Non-timed cycle has the following time distribution:

Panel readout | 46% Refresh pots | 23% Static CVs | 15% Tuned voice CVs | 17%

matrix12x commented 2 years ago

What about th hardware would limit us to a 300Hz pitch bender refresh?

image-et-son commented 2 years ago

What I wanted to say is that I could through conventional performance tuning potentially reach 300 Hz update frequency for the bender (when in action).

The fundamental problem is that most of the time is used up by wait cycles, waiting for voltages to raise and drop or waiting for the multiplexer to select. Notably these are the CYCLE_WAIT(2) in potmux_updatePot() (executed as many times as the desired bit depth of the pot during change detection) and the 2 times CYCLE_WAIT(1) in sh_setCV_FastPath() (e.g. 2 cycle waits for each of the 3 voltages of each voice in the 2kHz timed cycle). This is what I mean by hardware limitation because it is not the software (bare computation time). A different architecture would allow for parallel voltage reading and voltage setting, but we need to do everything in series.

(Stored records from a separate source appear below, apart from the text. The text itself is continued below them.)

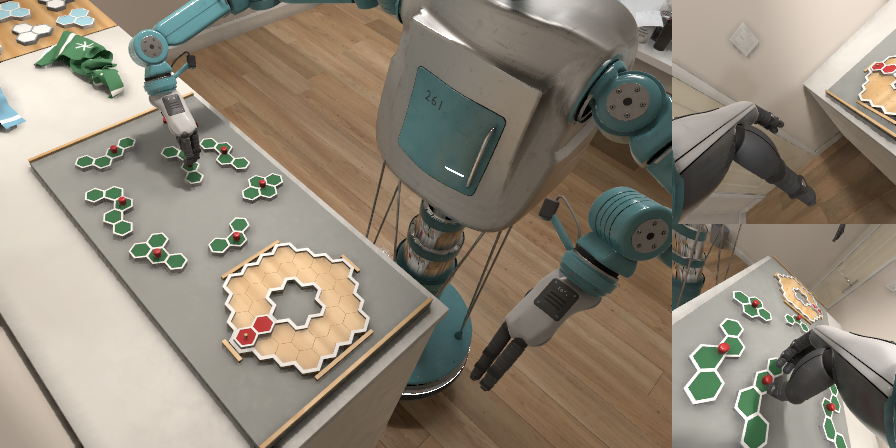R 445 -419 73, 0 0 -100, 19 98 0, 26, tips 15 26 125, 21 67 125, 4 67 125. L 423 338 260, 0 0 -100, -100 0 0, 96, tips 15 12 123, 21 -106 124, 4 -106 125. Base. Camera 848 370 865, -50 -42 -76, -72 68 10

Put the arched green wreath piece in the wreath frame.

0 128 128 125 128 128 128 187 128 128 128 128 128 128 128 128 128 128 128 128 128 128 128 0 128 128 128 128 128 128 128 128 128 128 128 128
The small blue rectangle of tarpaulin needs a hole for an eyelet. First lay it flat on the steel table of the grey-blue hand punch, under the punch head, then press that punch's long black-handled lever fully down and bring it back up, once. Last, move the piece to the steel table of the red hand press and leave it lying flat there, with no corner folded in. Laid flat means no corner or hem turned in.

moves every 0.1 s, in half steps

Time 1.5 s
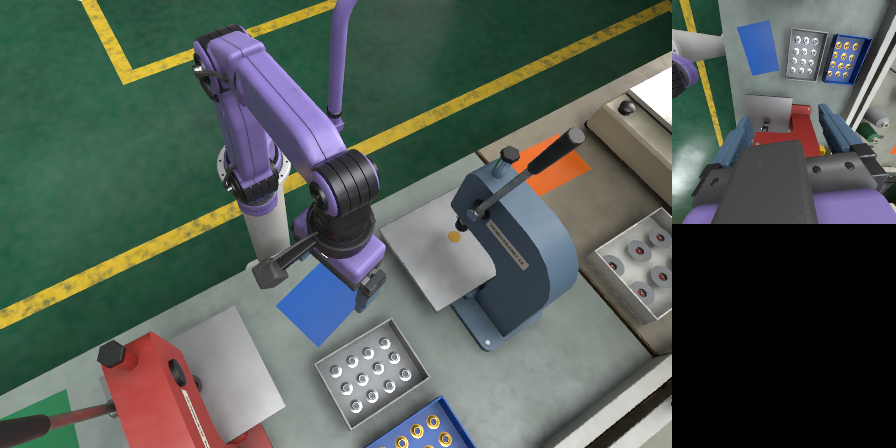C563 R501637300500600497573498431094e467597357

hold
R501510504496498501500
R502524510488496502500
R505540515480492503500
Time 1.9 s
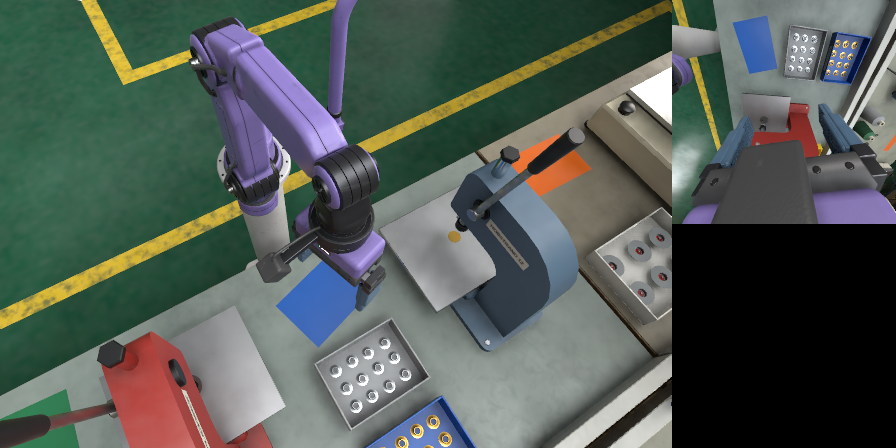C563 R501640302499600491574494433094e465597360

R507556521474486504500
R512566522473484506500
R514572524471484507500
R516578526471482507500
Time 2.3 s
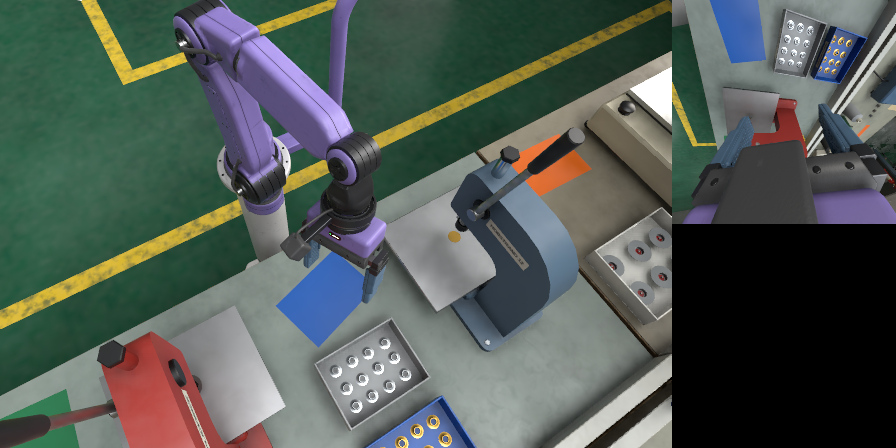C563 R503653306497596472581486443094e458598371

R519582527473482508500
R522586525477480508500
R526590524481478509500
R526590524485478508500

el-folie commented 2 years ago

Tested. I still do hear tiny frequency steps and digitization noise on the PB wheel. So I guess the PB wheel scanning is approaching the system refresh rate. If anything could be done to smooth this out somehow I don´t know. Maybe by higher resolution?

el-folie commented 2 years ago

Adding an audio file of the tiny steps: alpha13_PBend_steps.zip

el-folie commented 2 years ago

alpha 13.4: We know now that the residue of audible stepping by 1-oct-pitch-bends mainly occurs in unison mode due to simultaneous voice calculation stress on the whole digital system. Solving this might not even be possible due to hardware constraints. Stepping in poly mode is now so tiny due to the optimizations that they are almost negligible. And as the general responsiveness is under constant observation by us and by testing, maybe this discrete issue could be closed too? We know it´ll be a constant companion anyway...

image-et-son commented 2 years ago

OK, I have the feeling that we're reaching a limit. Next steps could be code refactoring in the core functions. But I would like to do this independently from any other changes on the basis of a testes an stable release.